Rho^{2} Sagittarii

Observation data Epoch J2000.0 Equinox J2000.0 (ICRS)
- Constellation: Sagittarius
- Right ascension: 19^{h} 21^{m} 50.89574^{s}
- Declination: −18° 18′ 30.1996″
- Apparent magnitude (V): +5.87

Characteristics
- Spectral type: K0 III
- B−V color index: +1.06

Astrometry
- Radial velocity (R_{v}): −12.7±2.9 km/s
- Proper motion (μ): RA: +102.72 mas/yr Dec.: −93.20 mas/yr
- Parallax (π): 9.82±0.40 mas
- Distance: 330 ± 10 ly (102 ± 4 pc)
- Absolute magnitude (M_{V}): +0.80

Details
- Luminosity: 60.4 L_{☉}
- Temperature: 4,721 K
- Other designations: ρ^{2} Sgr, 45 Sgr, BD−18°5325, HD 181645, HIP 95188, HR 7344, SAO 162521

Database references
- SIMBAD: data

= Rho2 Sagittarii =

Star in the constellation Sagittarius

Rho^{2} Sagittarii (ρ^{2} Sagittarii) is a star in the zodiac constellation of Sagittarius. With an apparent visual magnitude of +5.87, it is near the lower limit of stars that can be seen with the naked eye. Based upon an annual parallax shift of 9.82 mas as seen from Earth, it is located around 330 light years from the Sun.

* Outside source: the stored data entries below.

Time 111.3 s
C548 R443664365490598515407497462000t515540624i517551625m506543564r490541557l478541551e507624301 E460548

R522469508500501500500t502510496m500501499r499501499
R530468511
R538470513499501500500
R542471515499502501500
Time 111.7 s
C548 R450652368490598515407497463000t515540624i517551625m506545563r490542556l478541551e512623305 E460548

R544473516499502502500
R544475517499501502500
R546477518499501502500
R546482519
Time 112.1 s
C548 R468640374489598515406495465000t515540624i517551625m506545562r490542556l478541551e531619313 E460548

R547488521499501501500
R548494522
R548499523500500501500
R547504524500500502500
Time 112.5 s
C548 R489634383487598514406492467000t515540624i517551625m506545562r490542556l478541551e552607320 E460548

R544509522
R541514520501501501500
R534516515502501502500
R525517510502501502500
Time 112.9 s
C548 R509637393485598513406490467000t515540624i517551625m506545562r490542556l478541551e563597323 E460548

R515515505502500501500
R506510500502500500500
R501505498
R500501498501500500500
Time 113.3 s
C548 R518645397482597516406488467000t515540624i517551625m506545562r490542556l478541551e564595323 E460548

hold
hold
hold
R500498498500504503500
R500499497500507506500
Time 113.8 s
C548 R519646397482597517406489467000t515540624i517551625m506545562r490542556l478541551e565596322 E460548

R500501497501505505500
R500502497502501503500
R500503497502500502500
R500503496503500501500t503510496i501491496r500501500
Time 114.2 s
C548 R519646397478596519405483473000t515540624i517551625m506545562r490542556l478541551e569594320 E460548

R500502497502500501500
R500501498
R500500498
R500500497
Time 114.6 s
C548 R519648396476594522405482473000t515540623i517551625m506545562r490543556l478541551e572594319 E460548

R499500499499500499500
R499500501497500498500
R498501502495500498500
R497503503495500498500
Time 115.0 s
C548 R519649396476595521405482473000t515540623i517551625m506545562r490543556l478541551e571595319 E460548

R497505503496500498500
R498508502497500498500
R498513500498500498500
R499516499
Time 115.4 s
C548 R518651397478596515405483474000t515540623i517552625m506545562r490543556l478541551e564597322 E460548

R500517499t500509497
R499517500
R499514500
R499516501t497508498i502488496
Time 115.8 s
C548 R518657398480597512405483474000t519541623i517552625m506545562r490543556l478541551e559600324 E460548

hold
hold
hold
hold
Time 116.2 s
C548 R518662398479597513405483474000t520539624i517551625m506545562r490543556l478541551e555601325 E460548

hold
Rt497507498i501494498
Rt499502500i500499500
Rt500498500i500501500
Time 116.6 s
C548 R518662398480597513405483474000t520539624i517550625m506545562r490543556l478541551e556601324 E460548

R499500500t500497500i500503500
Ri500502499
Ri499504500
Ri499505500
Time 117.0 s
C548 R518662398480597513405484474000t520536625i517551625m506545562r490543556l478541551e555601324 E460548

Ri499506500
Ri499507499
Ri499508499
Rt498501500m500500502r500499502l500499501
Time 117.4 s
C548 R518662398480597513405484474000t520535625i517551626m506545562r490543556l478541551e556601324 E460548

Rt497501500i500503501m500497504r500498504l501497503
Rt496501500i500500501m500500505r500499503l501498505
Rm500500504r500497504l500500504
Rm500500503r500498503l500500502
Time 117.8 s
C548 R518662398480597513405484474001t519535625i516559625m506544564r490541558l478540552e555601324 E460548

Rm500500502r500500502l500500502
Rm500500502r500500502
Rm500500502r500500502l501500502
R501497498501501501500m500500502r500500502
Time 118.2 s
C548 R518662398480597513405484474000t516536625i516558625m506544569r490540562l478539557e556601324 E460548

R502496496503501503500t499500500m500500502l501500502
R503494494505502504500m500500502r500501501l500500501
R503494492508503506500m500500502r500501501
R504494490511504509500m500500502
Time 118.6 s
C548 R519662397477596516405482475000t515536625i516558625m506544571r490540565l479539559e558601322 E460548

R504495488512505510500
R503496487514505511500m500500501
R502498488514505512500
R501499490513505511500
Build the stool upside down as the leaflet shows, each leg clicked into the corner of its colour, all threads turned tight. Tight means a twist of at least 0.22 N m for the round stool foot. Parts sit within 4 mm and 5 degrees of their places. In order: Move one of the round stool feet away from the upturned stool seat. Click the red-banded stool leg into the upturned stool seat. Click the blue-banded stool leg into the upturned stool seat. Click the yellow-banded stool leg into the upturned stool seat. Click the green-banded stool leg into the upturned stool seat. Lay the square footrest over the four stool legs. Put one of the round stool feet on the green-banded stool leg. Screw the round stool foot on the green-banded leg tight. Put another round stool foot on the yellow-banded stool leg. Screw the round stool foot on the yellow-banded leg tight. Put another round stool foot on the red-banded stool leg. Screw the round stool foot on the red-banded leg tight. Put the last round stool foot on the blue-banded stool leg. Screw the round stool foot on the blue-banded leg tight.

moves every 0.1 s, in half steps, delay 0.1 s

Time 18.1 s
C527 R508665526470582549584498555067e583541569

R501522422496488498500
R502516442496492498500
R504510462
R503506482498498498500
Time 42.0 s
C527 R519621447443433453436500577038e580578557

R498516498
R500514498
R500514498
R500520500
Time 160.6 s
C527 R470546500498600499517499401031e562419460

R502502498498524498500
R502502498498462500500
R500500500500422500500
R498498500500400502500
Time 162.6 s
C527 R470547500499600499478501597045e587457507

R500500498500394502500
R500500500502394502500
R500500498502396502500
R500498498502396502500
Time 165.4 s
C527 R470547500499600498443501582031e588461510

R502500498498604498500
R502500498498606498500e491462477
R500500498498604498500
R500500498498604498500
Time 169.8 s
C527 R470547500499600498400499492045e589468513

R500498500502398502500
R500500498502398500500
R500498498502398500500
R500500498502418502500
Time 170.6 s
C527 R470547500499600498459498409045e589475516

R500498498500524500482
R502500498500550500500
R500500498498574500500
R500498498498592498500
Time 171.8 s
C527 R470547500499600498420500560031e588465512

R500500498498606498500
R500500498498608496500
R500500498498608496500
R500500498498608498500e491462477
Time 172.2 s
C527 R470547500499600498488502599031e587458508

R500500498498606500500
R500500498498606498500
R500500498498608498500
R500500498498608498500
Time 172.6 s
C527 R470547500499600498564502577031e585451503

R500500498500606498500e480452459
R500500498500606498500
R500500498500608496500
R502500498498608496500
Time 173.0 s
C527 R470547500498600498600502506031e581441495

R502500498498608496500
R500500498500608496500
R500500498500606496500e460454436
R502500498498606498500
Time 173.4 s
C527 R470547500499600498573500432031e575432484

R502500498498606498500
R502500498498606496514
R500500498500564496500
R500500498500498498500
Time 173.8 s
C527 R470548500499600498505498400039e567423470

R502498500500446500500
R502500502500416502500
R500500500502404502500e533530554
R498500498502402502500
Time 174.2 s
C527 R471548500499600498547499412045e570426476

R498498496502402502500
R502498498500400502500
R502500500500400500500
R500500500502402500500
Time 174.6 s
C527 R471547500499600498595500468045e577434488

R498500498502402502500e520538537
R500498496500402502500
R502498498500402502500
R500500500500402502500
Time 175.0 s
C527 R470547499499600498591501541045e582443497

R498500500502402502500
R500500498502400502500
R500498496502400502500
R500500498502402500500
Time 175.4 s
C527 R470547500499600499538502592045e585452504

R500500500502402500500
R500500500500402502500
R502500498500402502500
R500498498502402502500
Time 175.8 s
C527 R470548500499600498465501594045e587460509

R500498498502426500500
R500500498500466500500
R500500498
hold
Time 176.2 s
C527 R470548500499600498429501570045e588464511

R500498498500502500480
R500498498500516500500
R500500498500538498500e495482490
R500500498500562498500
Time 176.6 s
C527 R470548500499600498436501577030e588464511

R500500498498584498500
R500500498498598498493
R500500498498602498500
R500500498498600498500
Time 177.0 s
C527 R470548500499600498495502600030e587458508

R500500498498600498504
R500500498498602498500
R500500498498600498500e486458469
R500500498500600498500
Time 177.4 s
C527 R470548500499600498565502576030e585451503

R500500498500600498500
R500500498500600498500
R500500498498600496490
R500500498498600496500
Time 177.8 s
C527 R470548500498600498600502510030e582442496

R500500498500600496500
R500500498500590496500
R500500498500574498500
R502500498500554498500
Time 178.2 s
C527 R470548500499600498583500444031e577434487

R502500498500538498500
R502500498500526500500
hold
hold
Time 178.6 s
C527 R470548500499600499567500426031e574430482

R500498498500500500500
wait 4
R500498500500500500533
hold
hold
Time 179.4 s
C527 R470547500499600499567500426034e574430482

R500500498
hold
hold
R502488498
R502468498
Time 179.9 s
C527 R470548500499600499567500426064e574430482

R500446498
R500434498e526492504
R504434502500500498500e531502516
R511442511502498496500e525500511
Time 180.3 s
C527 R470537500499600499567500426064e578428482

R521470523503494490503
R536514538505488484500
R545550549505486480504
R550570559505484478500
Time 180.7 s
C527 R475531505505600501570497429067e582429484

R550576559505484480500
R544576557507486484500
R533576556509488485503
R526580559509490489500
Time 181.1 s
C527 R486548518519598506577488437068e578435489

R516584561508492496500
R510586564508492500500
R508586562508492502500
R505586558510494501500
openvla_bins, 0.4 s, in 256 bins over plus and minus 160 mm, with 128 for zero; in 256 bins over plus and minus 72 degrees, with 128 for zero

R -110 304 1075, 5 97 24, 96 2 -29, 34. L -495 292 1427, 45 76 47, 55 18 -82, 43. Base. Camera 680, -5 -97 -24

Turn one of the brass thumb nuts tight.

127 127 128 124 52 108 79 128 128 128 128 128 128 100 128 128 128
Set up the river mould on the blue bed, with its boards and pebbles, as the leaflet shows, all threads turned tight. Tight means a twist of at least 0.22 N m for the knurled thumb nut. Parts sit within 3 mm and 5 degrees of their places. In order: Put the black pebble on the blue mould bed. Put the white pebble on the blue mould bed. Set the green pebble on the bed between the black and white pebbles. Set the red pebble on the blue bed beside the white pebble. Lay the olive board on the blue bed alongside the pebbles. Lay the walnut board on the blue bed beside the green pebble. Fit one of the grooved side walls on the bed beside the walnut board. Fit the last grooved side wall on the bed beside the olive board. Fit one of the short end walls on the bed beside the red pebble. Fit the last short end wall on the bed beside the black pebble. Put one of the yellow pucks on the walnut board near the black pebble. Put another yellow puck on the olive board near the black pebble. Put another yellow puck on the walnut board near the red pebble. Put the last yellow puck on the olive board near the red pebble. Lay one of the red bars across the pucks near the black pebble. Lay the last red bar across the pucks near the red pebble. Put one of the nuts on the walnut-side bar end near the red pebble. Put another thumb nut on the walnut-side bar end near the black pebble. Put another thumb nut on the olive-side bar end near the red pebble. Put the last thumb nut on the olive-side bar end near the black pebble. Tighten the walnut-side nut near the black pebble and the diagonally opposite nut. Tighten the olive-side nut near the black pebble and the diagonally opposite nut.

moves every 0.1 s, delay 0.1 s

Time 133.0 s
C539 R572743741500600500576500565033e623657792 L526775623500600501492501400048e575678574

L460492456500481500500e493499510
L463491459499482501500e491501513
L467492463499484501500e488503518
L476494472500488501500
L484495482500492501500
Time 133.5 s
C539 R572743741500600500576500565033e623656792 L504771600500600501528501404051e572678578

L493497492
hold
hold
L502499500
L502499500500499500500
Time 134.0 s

This is an evolved K-type giant star with a stellar classification of K0 III. As a result of a 1997 lunar occultation, a companion star was discovered at an angular separation of 21 mas. It appears to be an A-type main sequence star with a class of around A5. This companion was not detected during prior occultations by the Moon.